The reader next meets Sassafrass in Los Angeles, where she lives with Mitch, a struggling and self-destructive jazz saxophonist. Sassafrass is working to find her creative niche, still weaving and cooking, but pining to get to an artists’ colony in New Orleans. She eventually leaves Mitch in LA, moving to San Francisco to live with her younger sister Cypress. Sassafrass exists on the periphery of Cypress’ bright and full world for some time, planning to dance and write in hopes of regaining herself outside of Mitch’s abuse. After a while, Sassafrass returns to LA and Cypress decides to pursue a professional dance career, which eventually lands her back in New York City.

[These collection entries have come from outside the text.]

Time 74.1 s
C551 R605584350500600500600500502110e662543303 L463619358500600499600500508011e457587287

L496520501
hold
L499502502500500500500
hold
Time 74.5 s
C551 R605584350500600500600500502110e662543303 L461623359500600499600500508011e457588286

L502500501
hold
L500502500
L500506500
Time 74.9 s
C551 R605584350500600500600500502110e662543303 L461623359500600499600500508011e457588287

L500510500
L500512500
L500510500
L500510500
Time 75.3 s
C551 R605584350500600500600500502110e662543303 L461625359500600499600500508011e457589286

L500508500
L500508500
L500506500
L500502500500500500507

There, the middle sister finds community amongst feminist and/or lesbian dance collectives, along with a new way of expressing through her body. Idrina, along with Ixchell, Laura, Celine and others, become important characters in Cypress’ image of her self, and after breaking off an intense romantic relationship with Idrina, the dancer found herself unmoving and frequenting late-night dive bars. Coincidentally, in one of those bars Cypress found Leroy McCullough, an old musician friend from San Francisco. After a fateful night together, Cypress and Leroy seemingly reinvigorate each other’s creativity, living and loving together until Leroy leaves for a summer European tour. During Leroy’s absence, Cypress revisits Idrina and recounts an arguably post-apocalyptic dream where women are punished for childbirth and men are locked away.

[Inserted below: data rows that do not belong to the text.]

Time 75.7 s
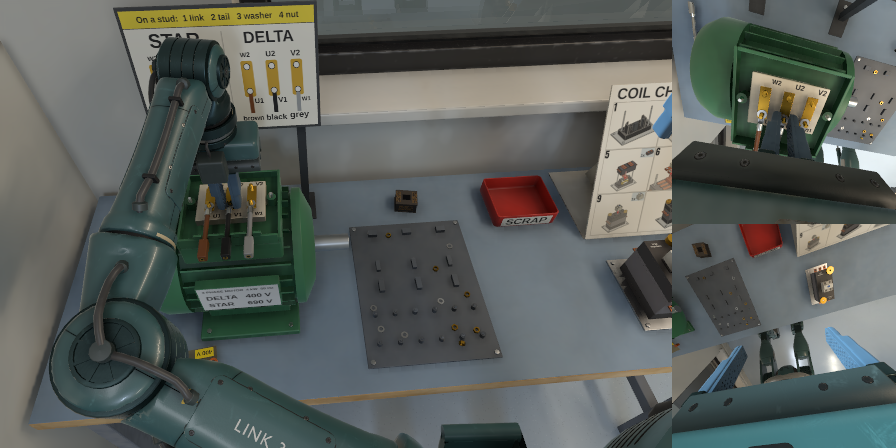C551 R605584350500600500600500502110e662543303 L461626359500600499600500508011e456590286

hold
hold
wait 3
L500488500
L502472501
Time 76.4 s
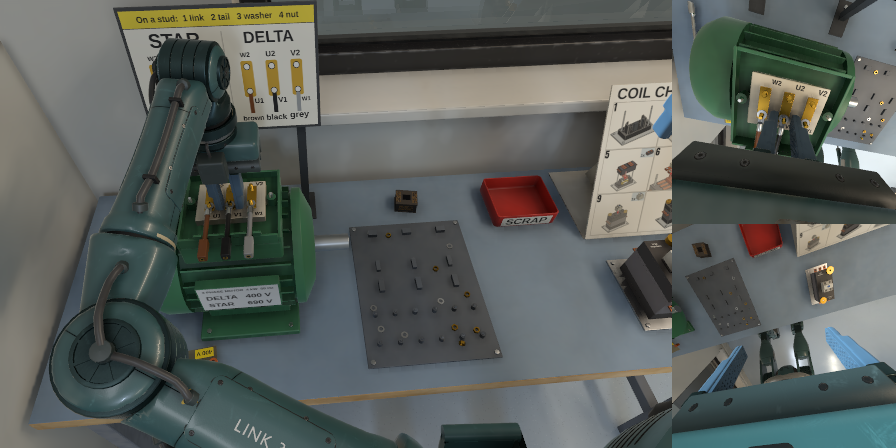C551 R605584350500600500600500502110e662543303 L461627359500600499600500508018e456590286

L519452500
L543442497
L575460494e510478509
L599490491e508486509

During that same summer, Cypress joins a dance company that raises money to support the Civil Rights Movement and Leroy asks to marry her before she starts on her first tour with the group. The reader is then taken back into Sassafrass’ world, where she has been living in The New World Found Collective with Mitch for over a year. There, Sassafrass is undergoing the process of initiation into santería as Mitch slips further into a downward spiral. To shake the bad spirit of her man, Sassafrass performs a sort of exorcist as the deity Oshun came into her body and she decides to return home to the South, without Mitch.
Finally, the reader re-enters Indigo’s spheres, where she has been studying violin and midwifery in her Charleston town. Sassafrass has come home and is in labor, with Indigo delivering the baby and Cypress and Mama close at hand, coaxing “a free child”〔 into their world.